In my practice as a clinical psychologist, I am particularly concerned about school avoidance. Once a child or adolescent decides not to attend school, and the parents go along with it, every day thereafter can become a struggle. The child has learned that not going to school is actually a possibility and that this action (or inaction) will reduce their anxiety. Instead, it is important to work closely with the school to help support the child in their regular attendance. Maybe they can be allowed more frequent breaks, or perhaps they are permitted to visit the school counselor when feeling overwhelmed.

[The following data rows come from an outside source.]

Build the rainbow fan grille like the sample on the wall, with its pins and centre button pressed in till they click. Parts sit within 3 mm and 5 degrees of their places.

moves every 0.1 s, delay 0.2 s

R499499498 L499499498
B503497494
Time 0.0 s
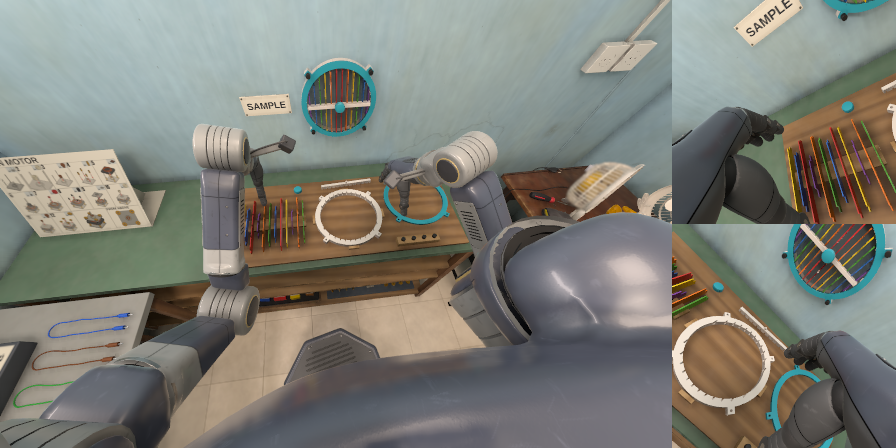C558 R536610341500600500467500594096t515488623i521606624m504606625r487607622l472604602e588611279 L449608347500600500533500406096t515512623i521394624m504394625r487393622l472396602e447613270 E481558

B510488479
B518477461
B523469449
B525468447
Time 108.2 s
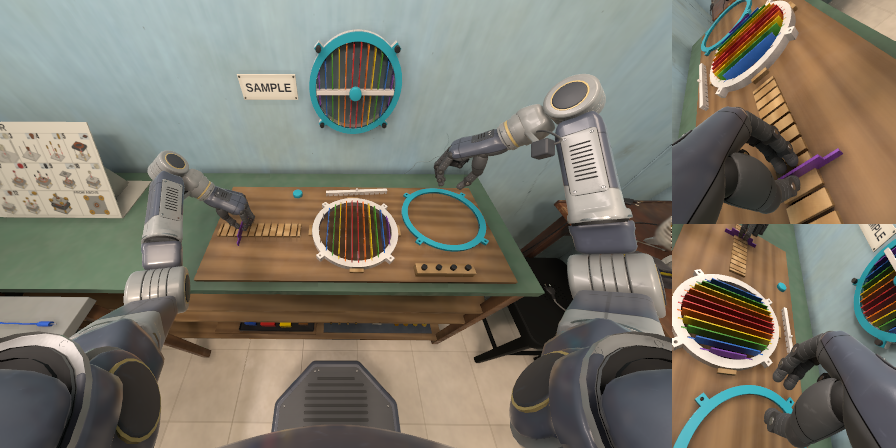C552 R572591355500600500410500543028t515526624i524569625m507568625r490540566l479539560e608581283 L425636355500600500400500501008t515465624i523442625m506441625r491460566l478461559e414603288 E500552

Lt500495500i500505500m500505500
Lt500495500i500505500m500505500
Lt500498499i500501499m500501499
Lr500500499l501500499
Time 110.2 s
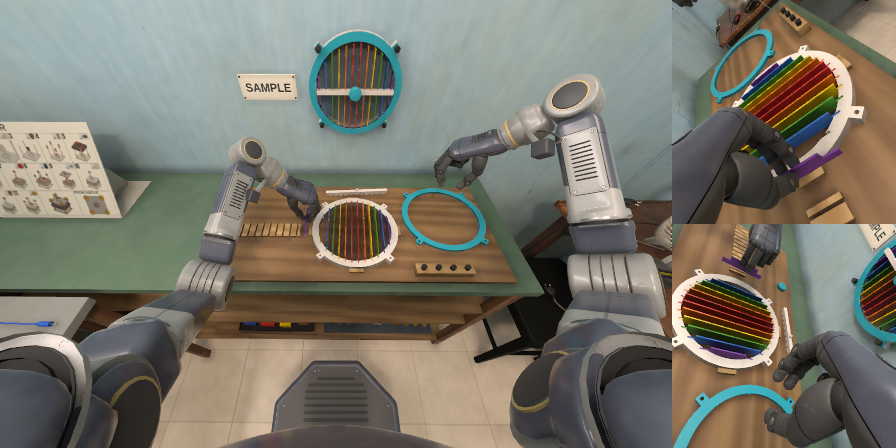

These measures help set the child up for success, while also validating their subjective experience of a very painful level of anxiety.
Fortunately, scientists are learning more about social anxiety and its neural mechanisms. It has been proposed that individuals with social anxiety might have hypersensitive amygdalae (the part of the limbic system that processes emotional responses such as fear, anxiety, and aggression). Another suggestion is that the regions of the brain that process physical pain (the anterior cingulate cortex) might also contribute to the experience of “social pain.” As with many disorders, more research needs to be done to better understand social anxiety. In the meantime, it might be comforting for a parent to know that this disorder is relatively common and generally treatable with the right set of tools.